CD271 expression was analyzed by immunohistochemistry in synovial tissues and by flow cytometry in primary adherent synovial cell cultures from rheumatoid arthritis (RA), osteoarthritis (OA), and non-inflammatory control tissues. Isolation of CD271(+) synovial SCs was carried out by magnetic cell sorting. Allogeneic T-cell/SC cocultures were performed to analyze the regulatory capacity of these cells on T-cell proliferation and cytokine production. The production of inflammatory mediators was analyzed in cultures of sorted CD271(+)/(-) SCs. The capacity of CD271(+)/(-) SCs to induce inflammatory cell recruitment in vivo was evaluated in subcutaneous implants in immunodeficient mice.
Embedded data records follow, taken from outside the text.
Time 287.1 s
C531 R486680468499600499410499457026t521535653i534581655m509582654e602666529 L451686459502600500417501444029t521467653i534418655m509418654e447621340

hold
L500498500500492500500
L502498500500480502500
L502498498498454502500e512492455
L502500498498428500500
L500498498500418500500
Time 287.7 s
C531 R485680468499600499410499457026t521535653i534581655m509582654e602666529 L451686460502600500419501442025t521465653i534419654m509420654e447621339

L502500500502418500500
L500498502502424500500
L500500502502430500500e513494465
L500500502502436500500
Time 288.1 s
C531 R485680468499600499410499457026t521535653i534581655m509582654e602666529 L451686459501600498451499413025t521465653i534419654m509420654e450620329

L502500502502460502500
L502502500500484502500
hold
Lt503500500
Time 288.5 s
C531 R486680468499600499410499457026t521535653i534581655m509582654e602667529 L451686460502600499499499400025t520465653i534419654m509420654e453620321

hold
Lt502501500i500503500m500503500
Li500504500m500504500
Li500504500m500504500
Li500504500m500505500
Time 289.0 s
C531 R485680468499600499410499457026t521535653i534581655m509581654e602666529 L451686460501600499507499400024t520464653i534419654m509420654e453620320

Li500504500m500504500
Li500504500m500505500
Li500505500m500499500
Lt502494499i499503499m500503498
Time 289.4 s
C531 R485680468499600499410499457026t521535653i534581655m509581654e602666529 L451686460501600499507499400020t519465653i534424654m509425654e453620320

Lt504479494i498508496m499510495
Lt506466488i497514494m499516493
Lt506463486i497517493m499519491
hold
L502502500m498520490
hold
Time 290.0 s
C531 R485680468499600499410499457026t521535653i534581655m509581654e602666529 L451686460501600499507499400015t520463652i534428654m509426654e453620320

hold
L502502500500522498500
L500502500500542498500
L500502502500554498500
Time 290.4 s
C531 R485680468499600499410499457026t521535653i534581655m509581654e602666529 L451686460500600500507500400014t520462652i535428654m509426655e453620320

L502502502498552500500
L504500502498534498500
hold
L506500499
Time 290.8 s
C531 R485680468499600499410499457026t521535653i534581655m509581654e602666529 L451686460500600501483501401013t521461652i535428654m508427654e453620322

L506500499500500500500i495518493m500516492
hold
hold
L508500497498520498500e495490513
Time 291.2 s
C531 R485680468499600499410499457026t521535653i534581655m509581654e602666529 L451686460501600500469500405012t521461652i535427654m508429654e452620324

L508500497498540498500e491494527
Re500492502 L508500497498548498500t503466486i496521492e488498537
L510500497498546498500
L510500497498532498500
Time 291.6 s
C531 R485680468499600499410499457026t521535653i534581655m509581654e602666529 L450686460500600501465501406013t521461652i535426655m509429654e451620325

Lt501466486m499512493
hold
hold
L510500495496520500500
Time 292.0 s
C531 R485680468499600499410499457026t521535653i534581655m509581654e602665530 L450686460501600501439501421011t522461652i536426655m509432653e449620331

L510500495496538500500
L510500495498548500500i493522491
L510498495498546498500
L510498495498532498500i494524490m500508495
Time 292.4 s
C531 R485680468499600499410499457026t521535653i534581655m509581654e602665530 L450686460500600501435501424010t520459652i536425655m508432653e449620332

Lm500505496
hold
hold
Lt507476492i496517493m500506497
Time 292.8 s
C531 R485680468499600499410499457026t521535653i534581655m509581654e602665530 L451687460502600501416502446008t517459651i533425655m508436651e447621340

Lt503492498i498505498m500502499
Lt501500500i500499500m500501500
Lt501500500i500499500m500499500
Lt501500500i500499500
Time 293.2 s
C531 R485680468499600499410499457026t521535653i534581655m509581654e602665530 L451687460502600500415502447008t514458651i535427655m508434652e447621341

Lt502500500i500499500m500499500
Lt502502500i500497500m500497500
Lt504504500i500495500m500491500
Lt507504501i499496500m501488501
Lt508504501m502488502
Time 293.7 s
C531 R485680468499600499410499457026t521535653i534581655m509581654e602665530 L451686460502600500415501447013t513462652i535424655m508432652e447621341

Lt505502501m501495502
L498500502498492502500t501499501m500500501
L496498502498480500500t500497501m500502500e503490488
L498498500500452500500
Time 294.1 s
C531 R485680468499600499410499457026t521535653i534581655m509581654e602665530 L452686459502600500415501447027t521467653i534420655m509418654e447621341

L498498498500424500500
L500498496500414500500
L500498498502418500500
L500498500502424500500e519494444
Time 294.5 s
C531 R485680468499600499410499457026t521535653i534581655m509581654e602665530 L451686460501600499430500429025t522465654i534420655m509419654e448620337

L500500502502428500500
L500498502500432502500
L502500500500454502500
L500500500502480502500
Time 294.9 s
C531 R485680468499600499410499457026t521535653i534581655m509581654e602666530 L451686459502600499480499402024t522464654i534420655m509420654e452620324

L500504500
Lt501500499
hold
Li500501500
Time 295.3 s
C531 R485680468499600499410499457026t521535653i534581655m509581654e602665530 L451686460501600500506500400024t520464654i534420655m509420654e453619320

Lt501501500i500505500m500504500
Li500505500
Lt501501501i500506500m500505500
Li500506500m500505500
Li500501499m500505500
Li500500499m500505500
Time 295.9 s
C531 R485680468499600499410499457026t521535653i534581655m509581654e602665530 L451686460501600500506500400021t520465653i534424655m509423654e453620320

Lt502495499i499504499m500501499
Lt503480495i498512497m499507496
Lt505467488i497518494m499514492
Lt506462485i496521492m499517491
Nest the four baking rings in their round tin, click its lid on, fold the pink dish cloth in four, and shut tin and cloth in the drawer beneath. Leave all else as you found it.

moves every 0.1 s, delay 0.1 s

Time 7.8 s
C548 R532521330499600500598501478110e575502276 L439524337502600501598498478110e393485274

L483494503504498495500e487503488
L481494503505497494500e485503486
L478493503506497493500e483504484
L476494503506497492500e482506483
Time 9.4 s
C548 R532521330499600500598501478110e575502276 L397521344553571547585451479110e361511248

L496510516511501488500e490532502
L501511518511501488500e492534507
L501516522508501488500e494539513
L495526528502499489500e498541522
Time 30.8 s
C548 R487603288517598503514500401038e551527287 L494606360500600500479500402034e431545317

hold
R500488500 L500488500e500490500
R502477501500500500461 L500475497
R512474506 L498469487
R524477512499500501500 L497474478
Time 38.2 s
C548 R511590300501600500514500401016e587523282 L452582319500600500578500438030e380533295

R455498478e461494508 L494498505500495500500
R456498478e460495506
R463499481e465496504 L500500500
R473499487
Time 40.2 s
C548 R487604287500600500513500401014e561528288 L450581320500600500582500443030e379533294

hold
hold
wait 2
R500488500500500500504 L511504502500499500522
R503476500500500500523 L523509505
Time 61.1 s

CD271(+) SC were detected in non-inflammatory as well as in arthritic synovial tissues with a specific perivascular distribution. CD271(+) SC density was increased in RA and OA compared with normal synovial tissues. T-cell proliferation and cytokine synthesis were similarly modified by CD271(+) and CD271(-) SCs. Sorted CD271(+) SCs from OA synovial tissues released significantly more interleukin (IL)-6, matrix metalloproteinase (MMP)-1, and MMP-3 than CD271(-) SCs. In immunodeficient mice, implants of CD271(+) SCs induced significantly higher myeloid cell infiltration than CD271(-) SCs.
Our results demonstrate that CD271(+) perivascular SCs expand in RA and OA synovial tissues. CD271(+) cells showed enhanced proinflammatory properties ex vivo and in vivo, whereas immunoregulatory properties were equivalent in CD271(+) and CD271(-) SC.
在滑膜组织中已鉴定出具有多能干细胞能力的CD271(+)基质细胞(SCs),但其功能意义尚不清楚。我们分析了炎症性滑膜组织中CD271(+)细胞的分布及其体外免疫调节和炎症表型。
通过免疫组织化学分析滑膜组织中的CD271表达,并通过流式细胞术分析类风湿性关节炎(RA)、骨关节炎(OA)和非炎症对照组织的原代贴壁滑膜细胞培养物中的CD271表达。通过磁性细胞分选法分离CD271(+)滑膜SCs。进行同种异体T细胞/SC共培养,以分析这些细胞对T细胞增殖和细胞因子产生的调节能力。在分选的CD271(+)/(-)SCs培养物中分析炎症介质的产生。在免疫缺陷小鼠的皮下植入物中评估CD271(+)/(-)SCs在体内诱导炎症细胞募集的能力。
在非炎症性和关节炎性滑膜组织中均检测到CD271(+)SCs,具有特定的血管周围分布。与正常滑膜组织相比,RA和OA中CD271(+)SCs密度增加。CD271(+)和CD271(-)SCs对T细胞增殖和细胞因子合成的影响相似。来自OA滑膜组织的分选CD271(+)SCs释放的白细胞介素(IL)-6、基质金属蛋白酶(MMP)-1和MMP-3明显多于CD271(-)SCs。在免疫缺陷小鼠中,CD271(+)SCs植入物诱导的髓样细胞浸润明显高于CD271(-)SCs。
我们的结果表明CD271(+)血管周围SCs在RA和OA滑膜组织中扩增。CD271(+)细胞在体外和体内均表现出增强的促炎特性,而CD271(+)和CD271(-)SCs的免疫调节特性相当。